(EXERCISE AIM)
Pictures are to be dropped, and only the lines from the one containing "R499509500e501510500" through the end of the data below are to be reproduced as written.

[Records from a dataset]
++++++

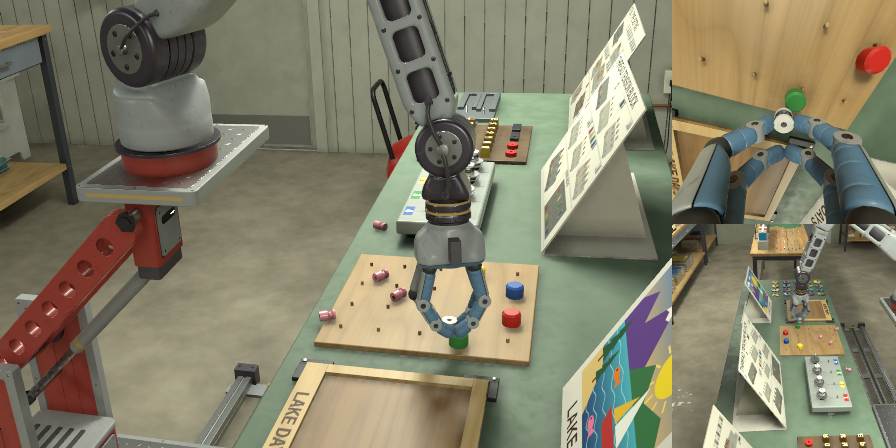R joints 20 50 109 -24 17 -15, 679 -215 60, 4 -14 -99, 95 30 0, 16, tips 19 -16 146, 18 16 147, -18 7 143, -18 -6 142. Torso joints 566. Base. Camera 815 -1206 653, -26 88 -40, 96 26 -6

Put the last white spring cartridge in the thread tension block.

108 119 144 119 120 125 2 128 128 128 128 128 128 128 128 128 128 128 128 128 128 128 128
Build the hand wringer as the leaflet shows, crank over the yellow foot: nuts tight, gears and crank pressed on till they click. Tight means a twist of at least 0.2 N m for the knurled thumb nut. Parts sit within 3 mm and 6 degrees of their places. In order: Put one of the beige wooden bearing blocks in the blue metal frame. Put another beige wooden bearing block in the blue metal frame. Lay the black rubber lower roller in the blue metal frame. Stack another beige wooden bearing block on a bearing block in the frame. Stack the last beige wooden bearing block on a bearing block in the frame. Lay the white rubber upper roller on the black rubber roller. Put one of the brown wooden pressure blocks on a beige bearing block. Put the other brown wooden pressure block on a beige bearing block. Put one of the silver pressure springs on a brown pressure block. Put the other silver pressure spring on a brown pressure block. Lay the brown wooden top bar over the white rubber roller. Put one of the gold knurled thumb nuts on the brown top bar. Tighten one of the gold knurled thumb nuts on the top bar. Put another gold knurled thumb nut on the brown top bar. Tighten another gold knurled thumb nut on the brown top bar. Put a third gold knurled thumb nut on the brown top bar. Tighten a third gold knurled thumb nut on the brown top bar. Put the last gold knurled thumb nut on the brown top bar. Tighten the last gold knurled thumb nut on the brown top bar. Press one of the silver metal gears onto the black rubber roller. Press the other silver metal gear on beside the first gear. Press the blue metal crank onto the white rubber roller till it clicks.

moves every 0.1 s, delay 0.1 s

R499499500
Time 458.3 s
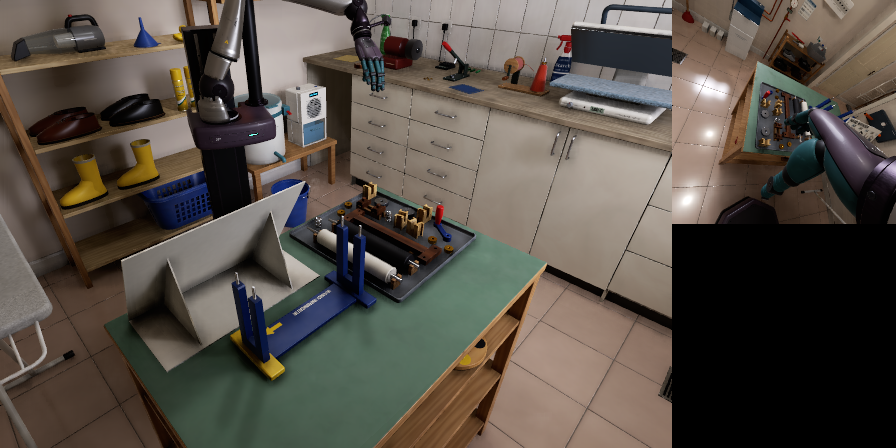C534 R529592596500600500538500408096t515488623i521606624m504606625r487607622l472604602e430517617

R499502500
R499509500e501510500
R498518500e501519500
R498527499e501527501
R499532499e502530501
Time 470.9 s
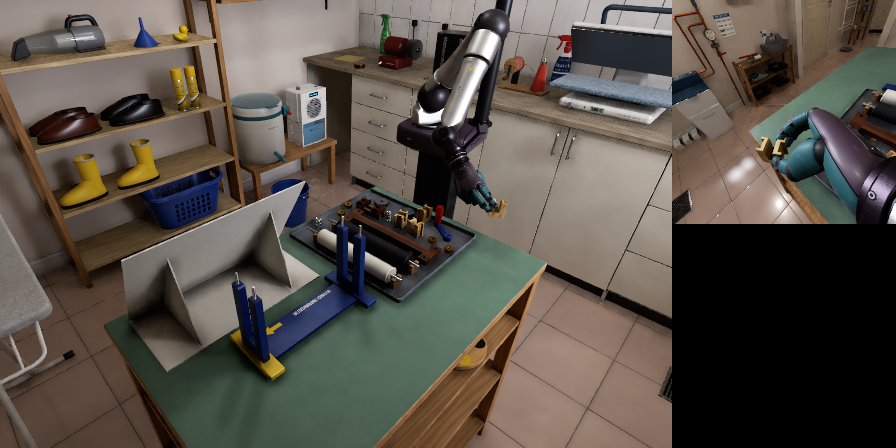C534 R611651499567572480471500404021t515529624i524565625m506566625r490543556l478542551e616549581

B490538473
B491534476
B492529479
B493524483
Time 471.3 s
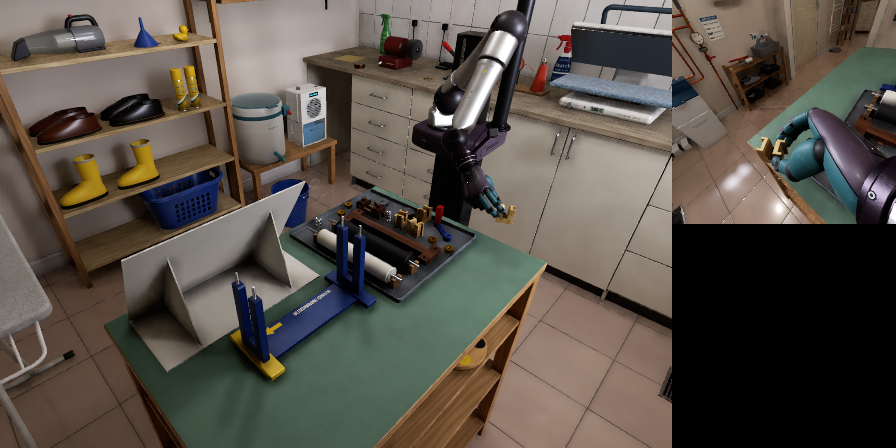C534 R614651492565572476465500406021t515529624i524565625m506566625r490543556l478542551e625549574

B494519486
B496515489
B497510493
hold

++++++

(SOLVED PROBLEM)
R499509500e501510500
R498518500e501519500
R498527499e501527501
R499532499e502530501
Time 470.9 s
C534 R611651499567572480471500404021t515529624i524565625m506566625r490543556l478542551e616549581

B490538473
B491534476
B492529479
B493524483
Time 471.3 s
C534 R614651492565572476465500406021t515529624i524565625m506566625r490543556l478542551e625549574

B494519486
B496515489
B497510493
hold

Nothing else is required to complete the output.